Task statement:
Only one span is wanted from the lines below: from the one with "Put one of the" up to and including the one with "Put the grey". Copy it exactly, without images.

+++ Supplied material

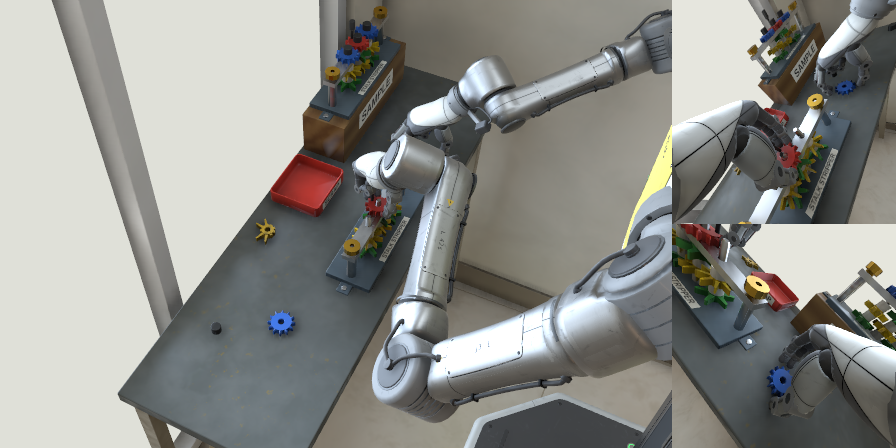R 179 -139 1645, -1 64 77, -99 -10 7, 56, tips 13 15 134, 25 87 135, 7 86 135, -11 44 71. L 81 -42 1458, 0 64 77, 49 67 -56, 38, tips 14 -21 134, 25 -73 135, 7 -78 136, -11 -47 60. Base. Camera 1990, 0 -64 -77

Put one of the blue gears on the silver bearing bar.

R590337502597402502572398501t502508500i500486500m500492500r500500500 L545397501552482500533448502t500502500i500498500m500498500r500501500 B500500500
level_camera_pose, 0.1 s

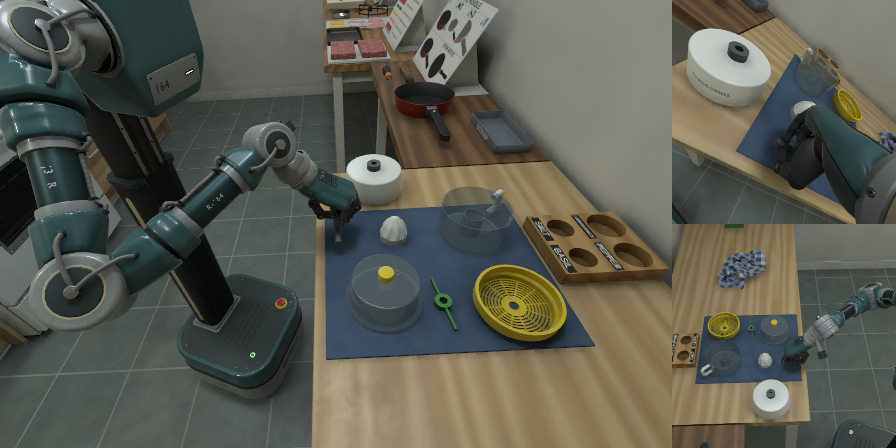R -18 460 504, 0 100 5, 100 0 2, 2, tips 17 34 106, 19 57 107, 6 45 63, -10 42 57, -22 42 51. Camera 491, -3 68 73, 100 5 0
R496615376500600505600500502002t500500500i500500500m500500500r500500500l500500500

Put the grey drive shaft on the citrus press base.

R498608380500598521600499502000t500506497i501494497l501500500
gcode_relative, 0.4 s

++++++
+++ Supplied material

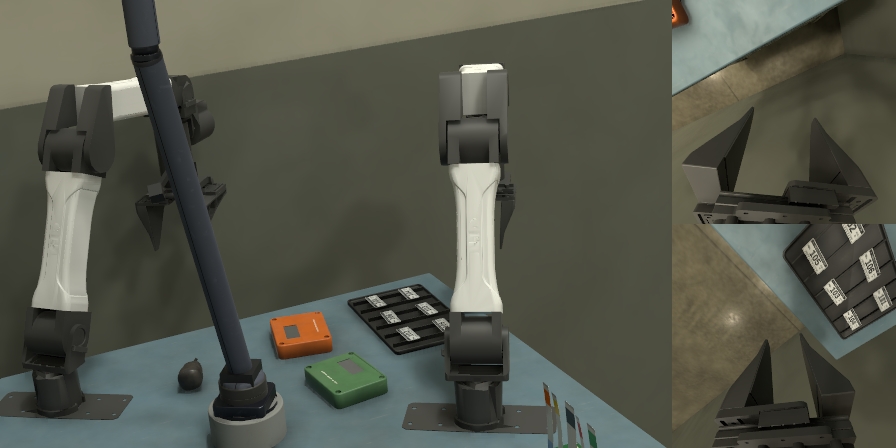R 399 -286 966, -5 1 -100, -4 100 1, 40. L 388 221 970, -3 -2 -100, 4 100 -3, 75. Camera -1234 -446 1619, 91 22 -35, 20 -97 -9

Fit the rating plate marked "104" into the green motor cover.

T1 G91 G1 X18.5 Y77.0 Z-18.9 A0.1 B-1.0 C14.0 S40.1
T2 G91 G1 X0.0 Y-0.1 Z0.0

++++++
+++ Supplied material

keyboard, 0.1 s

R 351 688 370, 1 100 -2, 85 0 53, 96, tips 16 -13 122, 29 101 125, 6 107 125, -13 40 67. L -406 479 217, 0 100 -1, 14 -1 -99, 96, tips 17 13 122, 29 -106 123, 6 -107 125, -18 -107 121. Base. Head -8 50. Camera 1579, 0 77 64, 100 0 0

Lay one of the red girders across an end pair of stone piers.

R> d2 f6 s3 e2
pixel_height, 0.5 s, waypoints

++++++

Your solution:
Put one of the blue gears on the silver bearing bar.

R590337502597402502572398501t502508500i500486500m500492500r500500500 L545397501552482500533448502t500502500i500498500m500498500r500501500 B500500500
level_camera_pose, 0.1 s

R -18 460 504, 0 100 5, 100 0 2, 2, tips 17 34 106, 19 57 107, 6 45 63, -10 42 57, -22 42 51. Camera 491, -3 68 73, 100 5 0
R496615376500600505600500502002t500500500i500500500m500500500r500500500l500500500

Put the grey drive shaft on the citrus press base.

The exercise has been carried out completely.